TimesBlock utilizes a parameter-efficient inception block as $\rm Inception(\cdot)$ to extract the high-dimensional features from the 2D tensors. In addition to inception block, other computer vision backbones such as ResNet, ResNeXt, ConvNeXt and attention-based models can also be used as the backbone of TimesBlock, making the time series analysis take advantages of the development of computer vison community. The process of capturing temporal 2D-variations is formalized as follows:

\[\begin{align*} \mathbf{A}^{l - 1}, \lbrace f_1, \cdots, f_k\rbrace, \lbrace p_1, \cdots, p_k\rbrace &= {\rm Period}(\mathbf{X}^{l - 1}_{\rm 1D}) \\ \mathbf{X}^{l, i}_{\rm 2D} &= {\rm Reshape}_{p_i, f_i}({\rm Padding}(\mathbf{X}^{l - 1}_{1D})), \quad i \in \lbrace 1, \cdots, k\rbrace \\ \hat{\mathbf{X}}^{l, i}_{\rm 2D} &= {\rm Inception}(\mathbf{X}^{l, i}_{\rm 2D}), \quad i \in \lbrace 1, \cdots, k\rbrace \\ \hat{\mathbf{X}}^{l, i}_{\rm 2D} &= {\rm Trunc}\left({\rm Reshape}_{1, (p_i, f_i)}(\hat{\mathbf{X}}^{l, i}_{\rm 2D})\right), \quad i \in \lbrace 1, \cdots, k\rbrace \\ \end{align*}\]
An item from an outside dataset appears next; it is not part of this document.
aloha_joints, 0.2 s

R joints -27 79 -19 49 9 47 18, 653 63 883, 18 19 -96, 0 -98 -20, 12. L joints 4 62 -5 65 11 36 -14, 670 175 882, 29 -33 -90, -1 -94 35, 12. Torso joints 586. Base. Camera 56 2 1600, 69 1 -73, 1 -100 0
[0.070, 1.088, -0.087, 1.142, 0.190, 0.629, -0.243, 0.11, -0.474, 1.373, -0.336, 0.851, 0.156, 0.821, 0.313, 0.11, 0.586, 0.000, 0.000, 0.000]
where \({\rm Trunc}(\cdot)\) is to truncate the padded series with length \((p_i \times f_i)\) into original length \(T\).

Finally, the \(k\) different 1D-representations \(\lbrace \hat{\mathbf{X}}^{l, 1}_{\rm 1D}, \cdots, \hat{\mathbf{X}}^{l, k}_{\rm 1D}\rbrace\) are fused together based on the amplitudes to form the output \(\mathbf{X}^l_{\rm 1D} \in \mathbb{R}^{T\times d_{model}}\) of the $l$-th layer of TimesNet.

\[\begin{align*} \hat{\mathbf{A}}^{l - 1}_{f_1}, \cdots, \hat{\mathbf{A}}^{l - 1}_{f_k} &= {\rm Softmax}(A^{l - 1}_{f_1}, \cdots, A^{l - 1}_{f_k}) \\ \mathbf{X}^l_{\rm 1D} &= \sum_{i=1}^k \hat{\mathbf{A}}^{l - 1}_{f_i} \times \hat{\mathbf{X}}^{l, i}_{\rm 1D} \end{align*}\]

Given that the variations within and between periods are already encompassed in multiple highly-structured 2D tensors, the TimesBlock module is capable of capturing multi-scale temporal 2D variations simultaneously. As a result, TimesNet can accomplish more effective representation learning compared to learning directly from 1D time series.

In this particular scenario, FFT emerges as a pivotal technique for feature engineering. Nevertheless, feature engineering tends to be overlooked by many individuals who believe that developing more intricate models can simulate the process of mapping raw data to our desired targets.